Einzugsermächtigung

Bei der Auftragsart Einzugsermächtigung ist der Zahlungsempfänger berechtigt, fällige Forderungen, für deren Geltendmachung nicht die Vorlage einer Urkunde erforderlich ist, im Einzugsermächtigungsverfahren einzuziehen.
Der Zahlungsempfänger (Auftraggeber) hat von jedem Zahlungspflichtigen, dessen Verbindlichkeiten im Wege des Einzugsermächtigungsverfahrens von dessen Konto eingezogen werden sollen, eine Ermächtigung für diese Vorgangsweise hereinzunehmen. Zusätzlich ist eine gesonderte Vereinbarung zwischen Zahlungsempfänger (Auftraggeber) und Bank notwendig. Die Auftragsart Einzugsermächtigung steht somit im Volksbank Internet Banking nicht standardmäßig zur Verfügung.


 Beschreibung der Eingabefelder

 

Kontonummer Auftraggeber

Hier können Sie mit Hilfe des Listenauswahlfeldes ein Konto auswählen, dem der Auftrag gutgeschrieben werden soll. Bei Auswahl dieses Feldes wird der Name des Auftraggebers auf den Kontonamen zurückgesetzt.

Name
Auftraggeber

Standardmäßig wird der Kontowortlaut bei Auftragsweiterleitung aus den Kontodaten übernommen. Für Einzüge in fremden Namen kann auch ein abweichender Auftraggebernamen (max. 35 Zeichen) eingetragen werden. Durch aktivieren der jeweiligen Check-Box werden die Daten für die Auftragsweiterleitung herangezogen.

Betrag

Geben Sie den Betrag ohne Formatierung ein. Wenn Kommastellen vorhanden sind, ist das Komma zu setzen.

Durchführungsdatum

Das Durchführungsdatum kann max. 360 Tage in der Zukunft liegen und muss in folgendem Format eingegeben werden:
tt.mm.jjjj   oder   tt.mm.jj

Kundendaten

Geben Sie den Inhalt des Mehrzweckfeldes links unten in der Lesezone (Kodierzeile) Ihres Zahl- oder Erlagscheines ein (12stellig, nur Zahlen).

Verwendungszweck

Zur Beschreibung des Zahlungszweckes kann hier ein beliebiger Text eingegeben werden. Es stehen 2 Zeilen à 57 Zeichen zur Verfügung.

Name & Anschrift
Zahlungspflichtiger

Geben Sie den Firmennamen oder den Namen des Zahlungspflichtigen bzw. dessen Adresse ein. Dafür sind maximal 35 Zeichen vorgesehen.

IBAN oder Kontonummer
Zahlungspflichtiger

Geben Sie die Kontonummer (11stellige Zahlenreihe) oder IBAN des Zahlungspflichtigen (20stellige Buchstaben Zahlenkombination) ohne Sonderzeichen (Bindestrich, Schrägstrich, etc.) und Leerzeichen ein. Die Angabe der Bankleitzahl ist bei Angabe einer IBAN nicht erforderlich.

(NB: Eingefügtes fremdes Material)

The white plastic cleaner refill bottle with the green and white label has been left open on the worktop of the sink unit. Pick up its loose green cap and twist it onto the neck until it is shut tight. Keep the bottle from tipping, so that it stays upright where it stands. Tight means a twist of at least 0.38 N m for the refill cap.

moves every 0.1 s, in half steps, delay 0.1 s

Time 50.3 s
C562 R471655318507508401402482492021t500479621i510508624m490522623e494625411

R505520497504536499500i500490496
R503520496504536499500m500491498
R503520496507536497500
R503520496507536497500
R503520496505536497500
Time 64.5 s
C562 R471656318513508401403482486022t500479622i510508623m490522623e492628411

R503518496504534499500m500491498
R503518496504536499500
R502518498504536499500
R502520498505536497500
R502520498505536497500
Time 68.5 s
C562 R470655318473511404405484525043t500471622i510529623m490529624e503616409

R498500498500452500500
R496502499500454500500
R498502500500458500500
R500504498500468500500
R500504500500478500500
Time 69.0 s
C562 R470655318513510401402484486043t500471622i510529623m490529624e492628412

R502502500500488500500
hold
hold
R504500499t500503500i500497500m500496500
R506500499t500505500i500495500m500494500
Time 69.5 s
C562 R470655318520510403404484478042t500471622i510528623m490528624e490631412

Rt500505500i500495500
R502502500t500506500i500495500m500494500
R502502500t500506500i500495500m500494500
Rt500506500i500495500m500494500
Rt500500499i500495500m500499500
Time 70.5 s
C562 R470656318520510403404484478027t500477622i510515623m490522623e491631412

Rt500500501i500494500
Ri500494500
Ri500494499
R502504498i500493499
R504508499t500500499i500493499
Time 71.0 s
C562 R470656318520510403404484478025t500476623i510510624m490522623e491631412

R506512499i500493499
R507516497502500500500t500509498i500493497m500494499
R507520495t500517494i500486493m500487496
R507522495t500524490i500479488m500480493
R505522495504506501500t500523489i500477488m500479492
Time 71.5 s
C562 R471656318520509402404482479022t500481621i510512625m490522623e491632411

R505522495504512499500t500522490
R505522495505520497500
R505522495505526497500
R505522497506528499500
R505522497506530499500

Die IBAN ist eine Norm für die einheitliche Darstellung der Bankverbindung. Sie umfasst das Land des kontoführenden Instituts, Bankleitzahl und Kontonummer des Zahlungspflichtigen und eine Prüfziffer. z.B.:     AT ¦ 61 ¦ 76013 ¦ 00035746811

Bankleitzahl Bank Zahlungspflichtiger

Falls Sie die Bankleitzahl der Bank des Zahlungspflichtigen zur Hand haben, geben Sie die 5stellige BLZ ein. Der dazugehörige Bankname wird bei der Auftragsweiterleitung automatisch übernommen. Ist die eingegebene Zahl ungültig, erscheint ein Hinweis. Ist die Bankleitzahl der Bank des Zahlungspflichtigen nicht bekannt, so steht Ihnen eine Bankleitzahlsuche zur Verfügung.  

Name Bank Zahlungspflichtiger

Wenn Sie eine korrekte Bankleitzahl eingegeben haben bzw. diese bei der Bankleitzahlen-Suche übernommen wurde, wird der Name der Bank des Zahlungspflichtigen bei der Auftragsweiterleitung automatisch ergänzt.